Background: Despite strong performance on Venous Thromboembolism (VTE) Core Measures, our institutional approach to VTE prophylaxis placed significant burden on providers through frequent automated alerts. Within our Electronic Medical Record (EMR), provider alerts triggered when a patient with at least one identified risk factor for VTE did not have prophylactic medication ordered. However, only 11% of patient encounters with an alert resulted in a prophylaxis order. Ordering providers frequently chose an action that delayed the alert, resulting in retriggering the alert to the same or other provider at a later time. Despite the low efficiency of the alert system, our performance on VTE prophylaxis measures exceeded 90% compliance. The low efficiency of the alert was concerning for increasing the risk of alert fatigue. We were also concerned that alterations to the alert could jeopardize Core Measure performance and patient safety.

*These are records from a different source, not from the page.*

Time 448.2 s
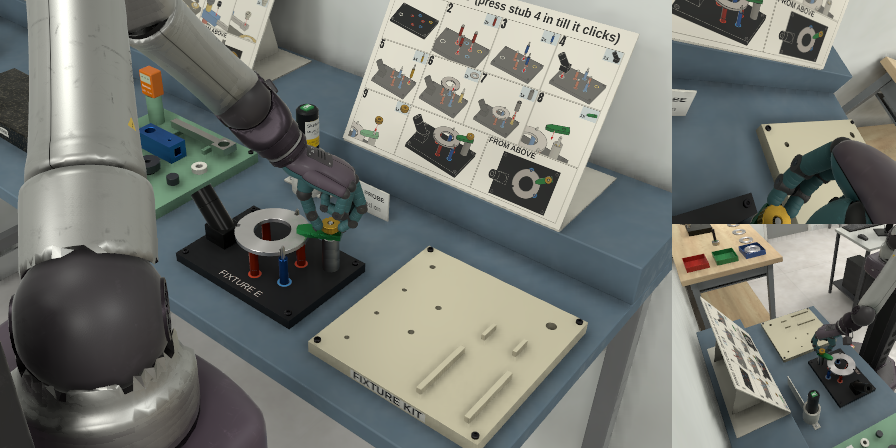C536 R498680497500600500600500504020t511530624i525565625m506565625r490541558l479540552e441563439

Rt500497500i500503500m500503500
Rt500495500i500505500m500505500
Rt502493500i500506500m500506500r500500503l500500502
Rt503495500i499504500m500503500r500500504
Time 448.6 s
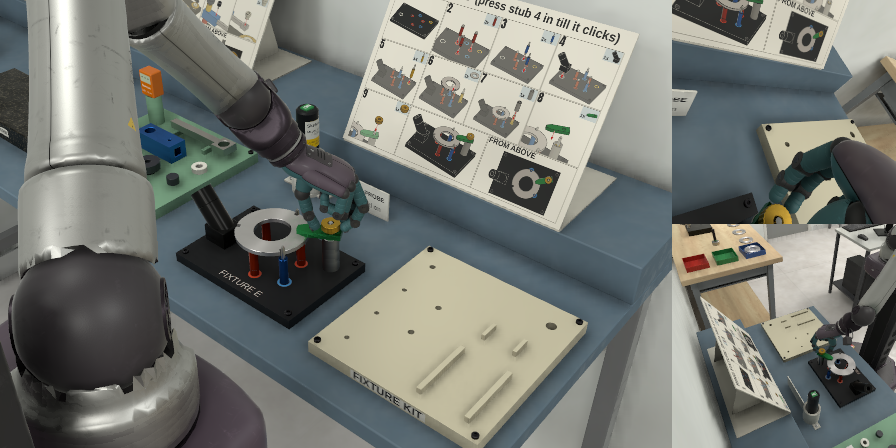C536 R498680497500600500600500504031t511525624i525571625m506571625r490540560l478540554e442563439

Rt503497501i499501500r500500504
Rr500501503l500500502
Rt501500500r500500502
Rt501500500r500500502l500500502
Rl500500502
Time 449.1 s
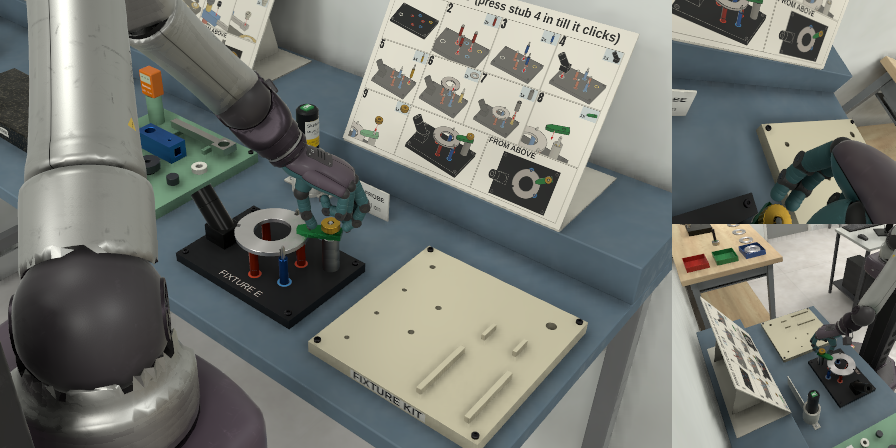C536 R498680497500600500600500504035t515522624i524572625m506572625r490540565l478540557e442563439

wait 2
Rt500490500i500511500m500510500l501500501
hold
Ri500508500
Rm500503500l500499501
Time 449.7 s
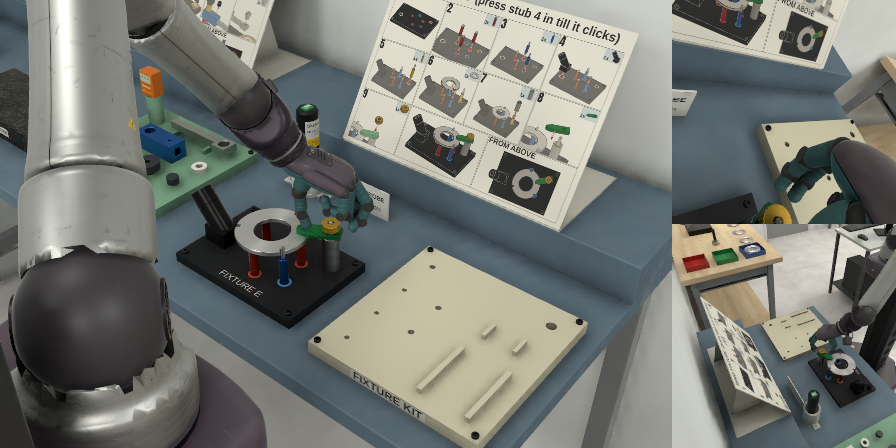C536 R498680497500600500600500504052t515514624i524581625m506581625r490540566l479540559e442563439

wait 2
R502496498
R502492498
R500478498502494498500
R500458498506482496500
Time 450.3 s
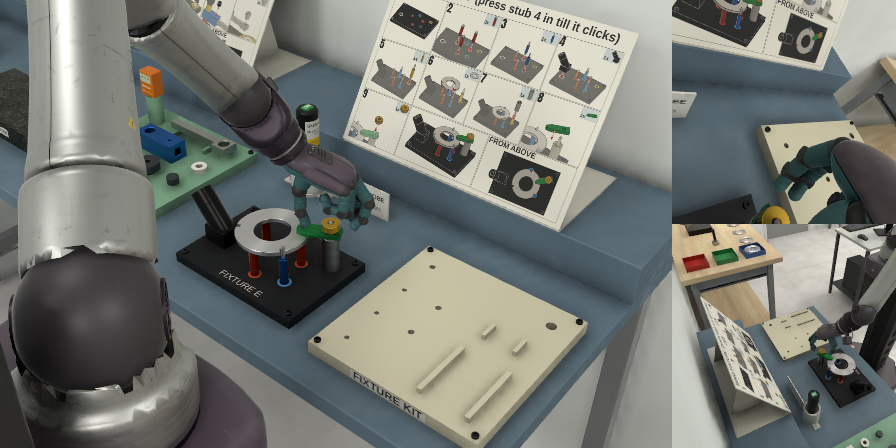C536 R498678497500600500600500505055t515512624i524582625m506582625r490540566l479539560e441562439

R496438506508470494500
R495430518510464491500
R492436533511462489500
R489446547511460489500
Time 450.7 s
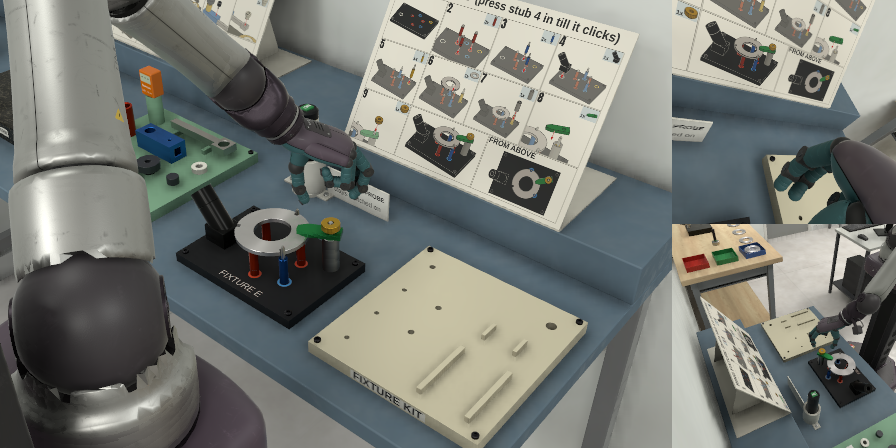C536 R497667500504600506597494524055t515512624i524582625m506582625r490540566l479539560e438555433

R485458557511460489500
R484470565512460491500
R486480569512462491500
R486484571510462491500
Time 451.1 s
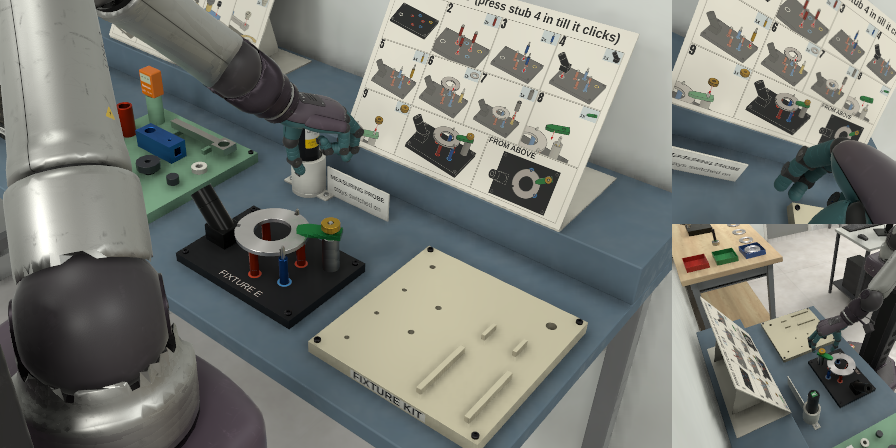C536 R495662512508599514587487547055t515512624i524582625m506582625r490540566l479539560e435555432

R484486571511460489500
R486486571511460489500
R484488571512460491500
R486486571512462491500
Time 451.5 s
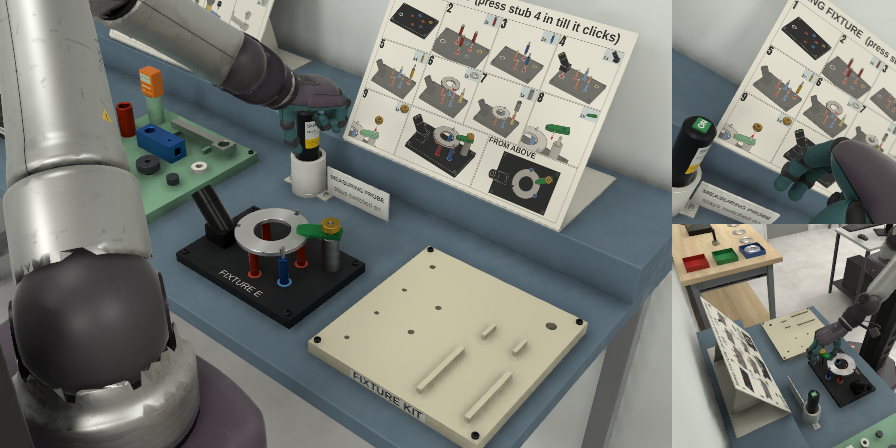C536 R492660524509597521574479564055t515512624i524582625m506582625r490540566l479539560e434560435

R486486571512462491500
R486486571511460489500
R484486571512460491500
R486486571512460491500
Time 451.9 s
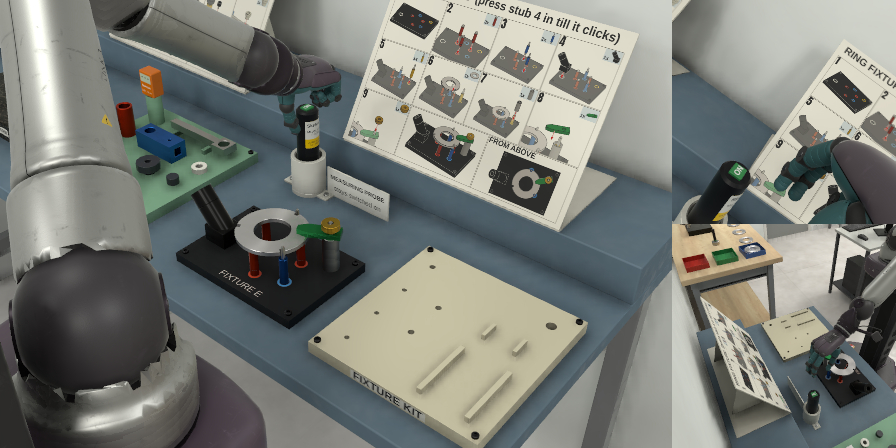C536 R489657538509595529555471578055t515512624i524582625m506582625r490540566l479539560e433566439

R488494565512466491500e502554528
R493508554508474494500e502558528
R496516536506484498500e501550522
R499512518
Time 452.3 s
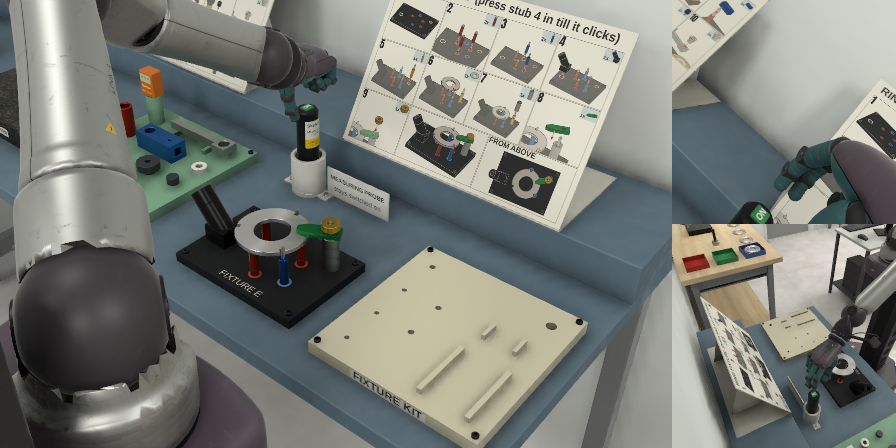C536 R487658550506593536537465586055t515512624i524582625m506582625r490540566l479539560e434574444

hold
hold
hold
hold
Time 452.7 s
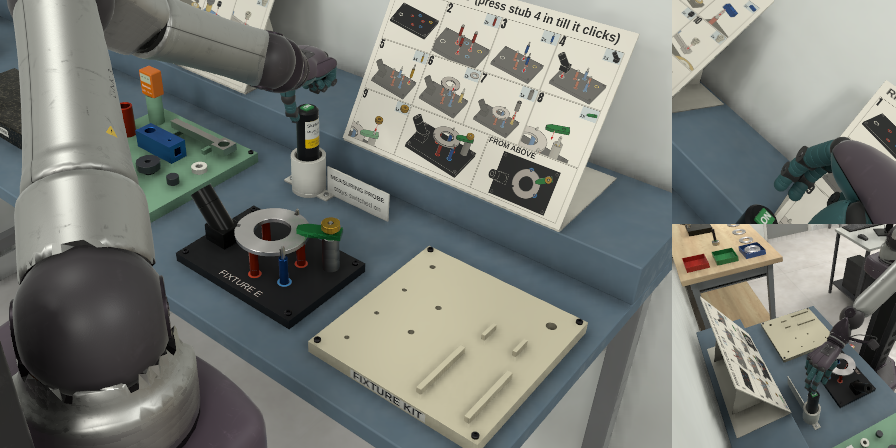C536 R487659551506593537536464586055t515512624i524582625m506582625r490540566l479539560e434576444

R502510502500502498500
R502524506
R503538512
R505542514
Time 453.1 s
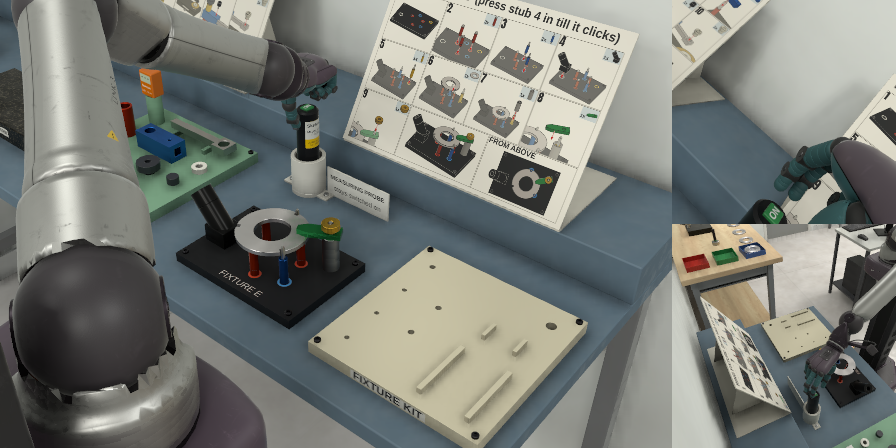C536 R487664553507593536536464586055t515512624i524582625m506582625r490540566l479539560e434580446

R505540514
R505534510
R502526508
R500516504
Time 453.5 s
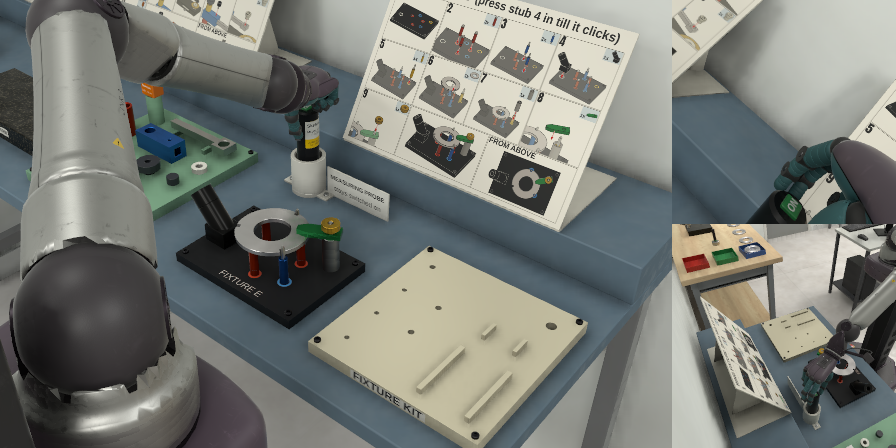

Methods: Our aim was to reduce the firing of VTE prophylaxis alerts by 50% within 6 months without impacting patient safety or VTE-1 performance. Our secondary measure was to decrease the frequency of the alert and decrease provider time addressing the alert. We estimated provider time addressing the alert as “dwell time:” the time between the triggered BPA and the provider action to address the alert. Using AHRQ’s Five Right to Clinical Decision Support framework, we revised the VTE-1 alert three iterative cycles: 1) Excluding some provider types from triggering the alert, including the emergency department and procedural areas. Additionally, for the consulting only providers, postponing the re-firing of the alert from one hour to 24 hours. 2) The second cycle limited the alert to adult patients. 3) The third cycle removed two risk factors (coronary artery disease and dehydration) and modified two others (chronic kidney disease and warfarin use).

Performance on eCQM data was captured in a report populated from discrete data elements captured within provider EMR documentation. The results were reviewed weekly during the active improvement phase. We generated and validated the algorithm for the report in collaboration with clinical experts, information technology, and by manual abstraction performed by our existing Core Measures auditing group.

Results: At baseline, providers received 1194 VTE alerts per week. After the first revision, alerts dropped to 722 (P < 0.001). They dropped to 615 per week after the second cycle, but this drop was not statistically significant (P = 0.168). Performance on the eCQM VTE-1 measure was unchanged before and after our improvement cycles (79 vs. 78%, P = 0.628). Mean dwell time after a VTE provider alert was 6 seconds. This translates to 104 provider-hour per year spent responding to VTE alerts. If the observed trends hold after our improvement cycle, the net savings to the institution would be 50 provider-hours per year.

Conclusions: Refining the firing criteria for our VTE alert achieved our goal of reducing the firing rate while maintaining our compliance on VTE-1. In addition to that it can help the institution to save physician’s time that can be directed to patient care.